A two‐step wavelet‐based regularization for linear inversion of geophysical data

Regularization methods are used to recover a unique and stable solution in ill‐posed geophysical inverse problems. Due to the connection of homogeneous operators that arise in many geophysical inverse problems to the Fourier basis, for these operators classical regularization methods possess some limitations that one may try to circumvent by wavelet techniques. In this paper, we introduce a two‐step wavelet‐based regularization method that combines classical regularization methods with wavelet transform to solve ill‐posed linear inverse problems in geophysics.

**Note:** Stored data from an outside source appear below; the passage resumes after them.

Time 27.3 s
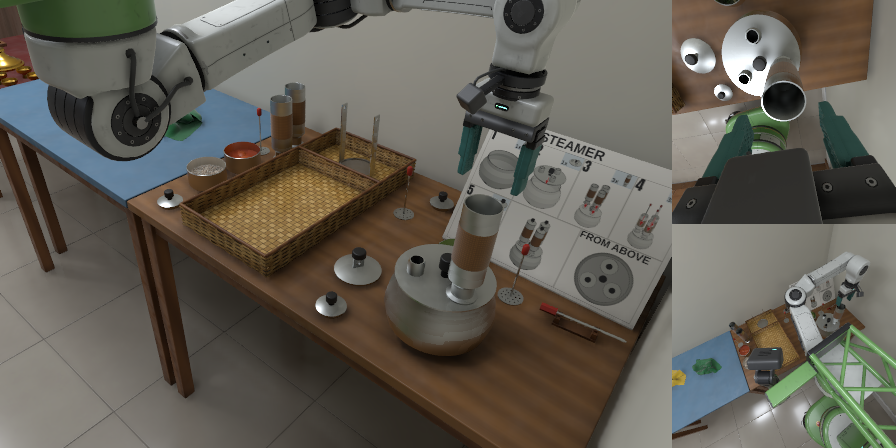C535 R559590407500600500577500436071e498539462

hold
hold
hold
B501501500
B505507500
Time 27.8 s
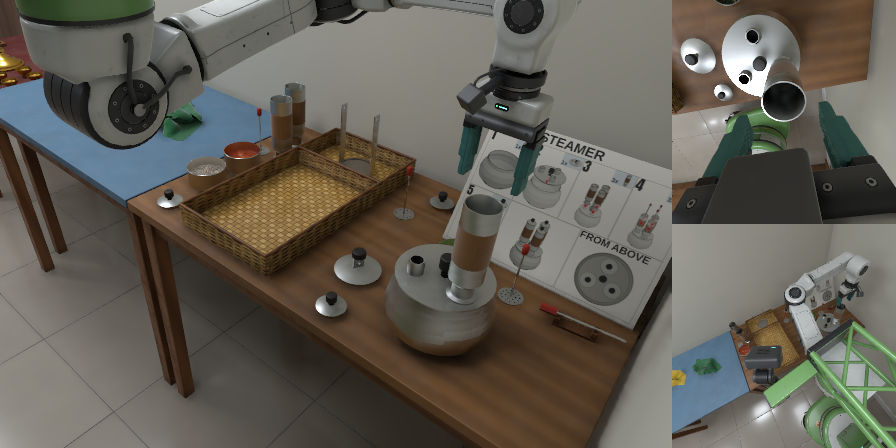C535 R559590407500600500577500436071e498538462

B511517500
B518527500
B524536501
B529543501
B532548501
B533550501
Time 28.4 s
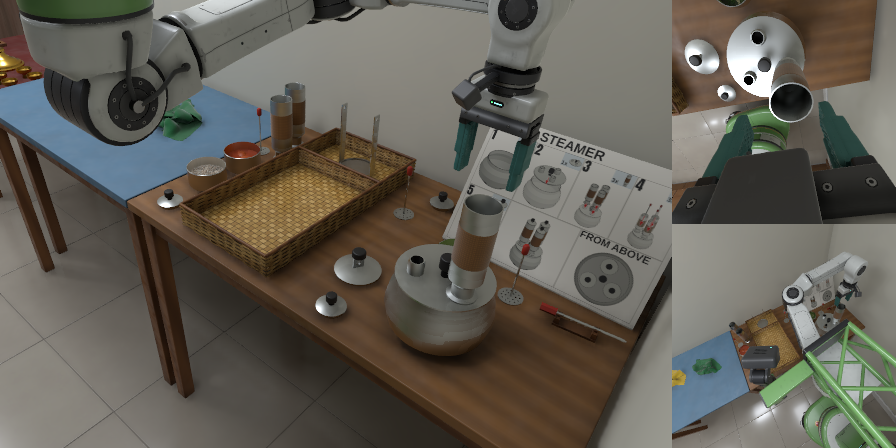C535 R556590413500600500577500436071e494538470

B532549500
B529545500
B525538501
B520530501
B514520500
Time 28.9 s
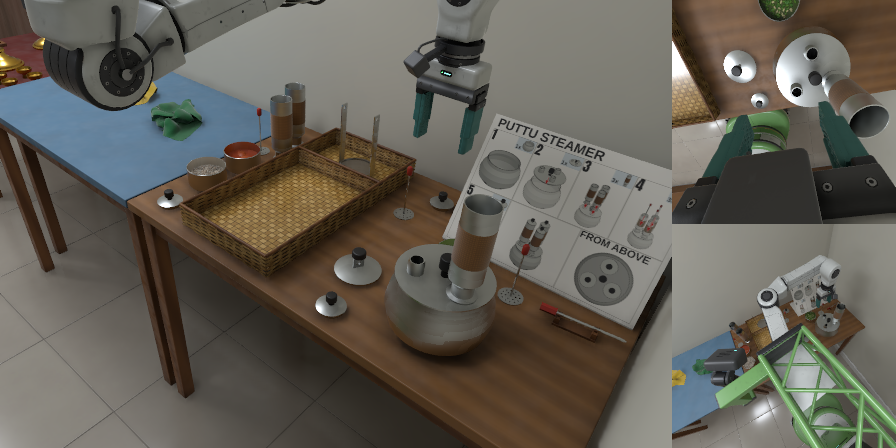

The power of the two‐step wavelet‐based regularization for linear inversion is twofold. First, regularization parameter choice is straightforward; it is obtained from a priori estimate of data variance. Second, in two‐step wavelet‐based regularization the basis can simultaneously diagonalize both the operator and the prior information about the model to be recovered. The latter is performed by wavelet‐vaguelette decomposition using orthogonal symmetric fractional B‐spline wavelets. In the two‐step wavelet‐based regularization method, at the first step where fully classical tools are used, data is inverted for the Moore‐Penrose solution of the problem, which is subsequently used as a preliminary input model for the second step. Also in this step, a model‐independent estimate of data variance is made using nonparametric estimation and L‐curve analysis. At the second step, wavelet‐based regularization is used to partially recover the smoothness properties of the exact model from the oscillatory preliminary model. We illustrated the efficiency of the method by applying on a synthetic vertical seismic profiling data. The results indicate that a simple non‐linear operation of weighting and thresholding of wavelet coefficients can consistently outperform classical linear inverse methods.